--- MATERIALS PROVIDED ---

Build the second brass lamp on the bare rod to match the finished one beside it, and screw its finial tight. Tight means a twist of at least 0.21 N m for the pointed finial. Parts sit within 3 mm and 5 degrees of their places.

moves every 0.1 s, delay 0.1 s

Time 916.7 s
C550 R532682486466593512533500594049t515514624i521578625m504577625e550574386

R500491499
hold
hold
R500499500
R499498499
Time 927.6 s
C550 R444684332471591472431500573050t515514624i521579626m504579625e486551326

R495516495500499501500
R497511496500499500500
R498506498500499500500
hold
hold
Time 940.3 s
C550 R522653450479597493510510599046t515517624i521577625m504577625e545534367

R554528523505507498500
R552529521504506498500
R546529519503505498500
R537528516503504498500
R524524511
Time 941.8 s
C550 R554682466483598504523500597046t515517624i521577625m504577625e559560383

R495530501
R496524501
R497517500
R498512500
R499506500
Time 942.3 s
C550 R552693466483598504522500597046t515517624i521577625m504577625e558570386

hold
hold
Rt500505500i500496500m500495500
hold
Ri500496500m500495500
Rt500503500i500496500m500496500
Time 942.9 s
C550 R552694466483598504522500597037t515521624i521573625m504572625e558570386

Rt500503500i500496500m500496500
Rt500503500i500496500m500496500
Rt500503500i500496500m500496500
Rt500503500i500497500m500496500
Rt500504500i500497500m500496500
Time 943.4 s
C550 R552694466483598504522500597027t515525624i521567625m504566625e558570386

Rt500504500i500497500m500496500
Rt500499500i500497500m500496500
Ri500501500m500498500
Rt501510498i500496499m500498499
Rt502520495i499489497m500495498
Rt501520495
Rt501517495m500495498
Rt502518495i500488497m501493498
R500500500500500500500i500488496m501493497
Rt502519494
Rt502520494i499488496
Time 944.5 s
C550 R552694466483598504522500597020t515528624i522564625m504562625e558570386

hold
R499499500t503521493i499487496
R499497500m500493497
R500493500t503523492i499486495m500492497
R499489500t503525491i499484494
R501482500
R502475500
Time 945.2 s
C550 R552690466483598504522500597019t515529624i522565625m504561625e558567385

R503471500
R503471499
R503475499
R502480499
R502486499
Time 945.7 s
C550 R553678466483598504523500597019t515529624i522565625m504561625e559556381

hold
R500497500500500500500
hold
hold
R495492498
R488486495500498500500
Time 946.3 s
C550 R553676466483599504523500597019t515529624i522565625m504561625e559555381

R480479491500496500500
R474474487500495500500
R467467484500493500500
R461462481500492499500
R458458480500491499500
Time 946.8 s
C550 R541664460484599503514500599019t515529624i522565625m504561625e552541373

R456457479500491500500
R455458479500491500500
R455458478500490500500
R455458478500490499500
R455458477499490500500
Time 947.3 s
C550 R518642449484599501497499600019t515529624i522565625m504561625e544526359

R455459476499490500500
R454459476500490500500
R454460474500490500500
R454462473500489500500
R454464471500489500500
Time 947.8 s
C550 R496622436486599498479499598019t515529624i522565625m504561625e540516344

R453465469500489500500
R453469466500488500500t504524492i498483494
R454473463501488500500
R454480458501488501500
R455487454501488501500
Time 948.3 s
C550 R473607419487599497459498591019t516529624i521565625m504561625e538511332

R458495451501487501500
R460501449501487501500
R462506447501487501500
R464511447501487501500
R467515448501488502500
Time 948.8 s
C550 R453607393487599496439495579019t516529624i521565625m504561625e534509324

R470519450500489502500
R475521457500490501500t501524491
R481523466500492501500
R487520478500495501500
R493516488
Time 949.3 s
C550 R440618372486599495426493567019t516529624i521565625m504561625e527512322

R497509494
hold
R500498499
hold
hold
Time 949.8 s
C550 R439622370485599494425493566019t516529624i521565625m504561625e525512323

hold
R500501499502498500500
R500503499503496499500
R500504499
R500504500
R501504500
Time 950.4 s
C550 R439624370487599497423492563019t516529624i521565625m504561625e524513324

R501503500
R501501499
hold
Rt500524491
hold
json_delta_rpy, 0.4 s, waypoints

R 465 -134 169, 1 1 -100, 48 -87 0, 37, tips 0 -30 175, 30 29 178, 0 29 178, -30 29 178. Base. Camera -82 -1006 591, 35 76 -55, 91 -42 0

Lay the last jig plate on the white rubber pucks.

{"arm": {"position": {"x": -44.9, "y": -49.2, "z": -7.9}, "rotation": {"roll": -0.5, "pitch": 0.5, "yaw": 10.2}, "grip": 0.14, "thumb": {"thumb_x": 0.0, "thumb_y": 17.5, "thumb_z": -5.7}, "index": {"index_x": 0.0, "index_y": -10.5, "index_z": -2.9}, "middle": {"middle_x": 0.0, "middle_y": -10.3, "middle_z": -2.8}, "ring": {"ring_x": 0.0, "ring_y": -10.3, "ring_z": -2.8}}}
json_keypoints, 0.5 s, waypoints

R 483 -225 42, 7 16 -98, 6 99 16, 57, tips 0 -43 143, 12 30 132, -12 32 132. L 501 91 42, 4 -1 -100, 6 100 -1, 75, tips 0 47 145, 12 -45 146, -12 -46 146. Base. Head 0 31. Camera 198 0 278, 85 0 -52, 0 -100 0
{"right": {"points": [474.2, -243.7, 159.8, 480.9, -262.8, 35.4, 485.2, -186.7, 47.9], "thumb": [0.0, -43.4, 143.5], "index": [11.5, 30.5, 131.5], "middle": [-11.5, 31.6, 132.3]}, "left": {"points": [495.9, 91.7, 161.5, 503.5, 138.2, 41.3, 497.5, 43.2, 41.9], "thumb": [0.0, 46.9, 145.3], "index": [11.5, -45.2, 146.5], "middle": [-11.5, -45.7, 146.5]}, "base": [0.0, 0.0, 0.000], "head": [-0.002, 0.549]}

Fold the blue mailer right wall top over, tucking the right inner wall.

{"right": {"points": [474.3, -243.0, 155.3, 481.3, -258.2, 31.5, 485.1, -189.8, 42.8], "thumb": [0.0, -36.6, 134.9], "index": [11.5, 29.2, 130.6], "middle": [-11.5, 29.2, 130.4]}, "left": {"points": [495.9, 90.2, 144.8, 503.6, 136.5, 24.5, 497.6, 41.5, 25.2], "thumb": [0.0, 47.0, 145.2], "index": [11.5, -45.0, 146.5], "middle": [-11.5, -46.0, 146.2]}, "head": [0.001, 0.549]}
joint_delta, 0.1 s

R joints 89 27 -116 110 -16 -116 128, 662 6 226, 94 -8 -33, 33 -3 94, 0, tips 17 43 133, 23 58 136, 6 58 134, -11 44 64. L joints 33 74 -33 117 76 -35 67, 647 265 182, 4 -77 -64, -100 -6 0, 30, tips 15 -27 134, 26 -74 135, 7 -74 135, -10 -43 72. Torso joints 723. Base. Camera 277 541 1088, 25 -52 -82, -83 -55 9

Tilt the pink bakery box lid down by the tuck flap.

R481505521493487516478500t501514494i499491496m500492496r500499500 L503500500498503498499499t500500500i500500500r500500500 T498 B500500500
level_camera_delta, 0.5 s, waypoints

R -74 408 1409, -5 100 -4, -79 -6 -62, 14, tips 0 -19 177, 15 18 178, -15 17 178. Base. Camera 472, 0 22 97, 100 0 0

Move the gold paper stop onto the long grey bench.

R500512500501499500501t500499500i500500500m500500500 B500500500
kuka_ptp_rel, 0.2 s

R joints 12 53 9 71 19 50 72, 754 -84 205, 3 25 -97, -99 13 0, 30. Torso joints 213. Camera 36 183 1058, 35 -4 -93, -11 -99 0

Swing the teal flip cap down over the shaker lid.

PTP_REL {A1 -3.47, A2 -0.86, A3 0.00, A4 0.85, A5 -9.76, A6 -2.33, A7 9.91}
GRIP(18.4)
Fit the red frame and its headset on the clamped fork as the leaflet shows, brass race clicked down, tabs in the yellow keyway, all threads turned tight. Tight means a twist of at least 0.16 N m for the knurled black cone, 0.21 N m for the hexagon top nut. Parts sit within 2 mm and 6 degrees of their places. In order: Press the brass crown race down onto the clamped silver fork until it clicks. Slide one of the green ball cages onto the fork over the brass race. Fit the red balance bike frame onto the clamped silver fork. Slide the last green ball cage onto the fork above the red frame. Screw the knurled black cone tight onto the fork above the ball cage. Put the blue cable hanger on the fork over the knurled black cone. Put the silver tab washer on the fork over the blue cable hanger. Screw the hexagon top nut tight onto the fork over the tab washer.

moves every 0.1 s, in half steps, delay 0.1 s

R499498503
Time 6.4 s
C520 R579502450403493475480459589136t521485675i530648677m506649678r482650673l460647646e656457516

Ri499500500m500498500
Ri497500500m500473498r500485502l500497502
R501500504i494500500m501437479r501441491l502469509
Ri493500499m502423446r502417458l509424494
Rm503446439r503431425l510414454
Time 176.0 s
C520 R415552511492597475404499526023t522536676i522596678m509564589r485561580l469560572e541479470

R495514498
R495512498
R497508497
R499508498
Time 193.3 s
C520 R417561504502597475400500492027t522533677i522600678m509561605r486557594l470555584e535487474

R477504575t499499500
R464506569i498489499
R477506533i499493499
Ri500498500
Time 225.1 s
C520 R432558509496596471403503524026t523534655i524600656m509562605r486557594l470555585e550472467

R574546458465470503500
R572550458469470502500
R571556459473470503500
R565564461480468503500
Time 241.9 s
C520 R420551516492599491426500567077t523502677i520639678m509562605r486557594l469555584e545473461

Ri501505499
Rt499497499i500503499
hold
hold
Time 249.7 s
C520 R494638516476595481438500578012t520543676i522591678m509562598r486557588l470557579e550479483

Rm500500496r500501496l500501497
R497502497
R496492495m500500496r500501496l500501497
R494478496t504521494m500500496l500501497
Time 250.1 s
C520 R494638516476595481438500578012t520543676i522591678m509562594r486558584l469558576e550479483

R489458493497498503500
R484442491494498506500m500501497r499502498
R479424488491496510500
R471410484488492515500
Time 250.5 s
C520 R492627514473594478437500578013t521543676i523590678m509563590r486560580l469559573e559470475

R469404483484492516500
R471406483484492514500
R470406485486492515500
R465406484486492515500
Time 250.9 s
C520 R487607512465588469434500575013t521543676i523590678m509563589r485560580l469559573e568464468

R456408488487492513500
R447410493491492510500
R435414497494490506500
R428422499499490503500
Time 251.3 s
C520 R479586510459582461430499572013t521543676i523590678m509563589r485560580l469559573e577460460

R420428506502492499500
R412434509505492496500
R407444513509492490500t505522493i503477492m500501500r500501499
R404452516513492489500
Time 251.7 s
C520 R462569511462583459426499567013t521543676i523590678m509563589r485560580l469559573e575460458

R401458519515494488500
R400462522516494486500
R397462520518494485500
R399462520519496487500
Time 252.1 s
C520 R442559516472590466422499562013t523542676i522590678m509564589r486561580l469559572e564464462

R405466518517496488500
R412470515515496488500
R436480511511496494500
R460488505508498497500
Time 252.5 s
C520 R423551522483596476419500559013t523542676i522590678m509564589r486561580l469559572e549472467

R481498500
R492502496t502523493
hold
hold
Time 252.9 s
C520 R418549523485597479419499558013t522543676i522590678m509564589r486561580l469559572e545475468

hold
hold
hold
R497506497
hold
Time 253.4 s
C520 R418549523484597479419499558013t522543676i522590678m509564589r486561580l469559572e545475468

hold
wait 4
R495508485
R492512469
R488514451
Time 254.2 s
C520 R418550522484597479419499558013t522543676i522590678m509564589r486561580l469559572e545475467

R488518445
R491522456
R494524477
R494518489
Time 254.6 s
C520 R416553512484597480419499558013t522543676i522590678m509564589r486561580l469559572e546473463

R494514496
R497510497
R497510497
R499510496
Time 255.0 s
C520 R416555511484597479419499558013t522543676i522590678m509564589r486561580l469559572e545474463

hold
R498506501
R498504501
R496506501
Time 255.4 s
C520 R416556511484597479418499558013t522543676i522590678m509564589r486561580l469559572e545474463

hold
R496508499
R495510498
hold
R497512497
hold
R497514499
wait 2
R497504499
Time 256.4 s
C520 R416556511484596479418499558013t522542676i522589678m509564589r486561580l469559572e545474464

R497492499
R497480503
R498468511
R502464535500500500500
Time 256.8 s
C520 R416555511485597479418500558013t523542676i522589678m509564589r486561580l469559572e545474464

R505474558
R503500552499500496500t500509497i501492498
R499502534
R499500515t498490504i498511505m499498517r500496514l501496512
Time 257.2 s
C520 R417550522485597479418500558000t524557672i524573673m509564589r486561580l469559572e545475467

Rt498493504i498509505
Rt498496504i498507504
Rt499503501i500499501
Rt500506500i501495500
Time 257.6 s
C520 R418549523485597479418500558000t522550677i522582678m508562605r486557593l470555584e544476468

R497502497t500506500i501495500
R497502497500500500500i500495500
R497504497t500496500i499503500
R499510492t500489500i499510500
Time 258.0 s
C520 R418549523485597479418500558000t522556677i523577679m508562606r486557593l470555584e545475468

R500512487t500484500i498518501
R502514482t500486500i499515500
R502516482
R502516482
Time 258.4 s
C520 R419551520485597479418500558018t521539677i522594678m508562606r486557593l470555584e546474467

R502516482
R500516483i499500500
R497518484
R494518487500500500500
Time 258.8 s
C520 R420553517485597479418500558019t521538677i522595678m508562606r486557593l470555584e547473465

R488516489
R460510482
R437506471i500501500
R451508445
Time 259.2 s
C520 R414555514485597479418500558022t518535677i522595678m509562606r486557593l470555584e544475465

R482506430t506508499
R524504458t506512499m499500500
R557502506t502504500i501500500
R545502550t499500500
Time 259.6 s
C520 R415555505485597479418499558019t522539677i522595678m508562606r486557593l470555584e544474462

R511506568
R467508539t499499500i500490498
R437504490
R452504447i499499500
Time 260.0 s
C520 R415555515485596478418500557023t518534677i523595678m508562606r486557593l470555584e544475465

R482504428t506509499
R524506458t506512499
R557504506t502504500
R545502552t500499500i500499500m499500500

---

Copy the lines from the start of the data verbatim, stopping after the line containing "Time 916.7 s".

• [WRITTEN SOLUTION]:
Build the second brass lamp on the bare rod to match the finished one beside it, and screw its finial tight. Tight means a twist of at least 0.21 N m for the pointed finial. Parts sit within 3 mm and 5 degrees of their places.

moves every 0.1 s, delay 0.1 s

Time 916.7 s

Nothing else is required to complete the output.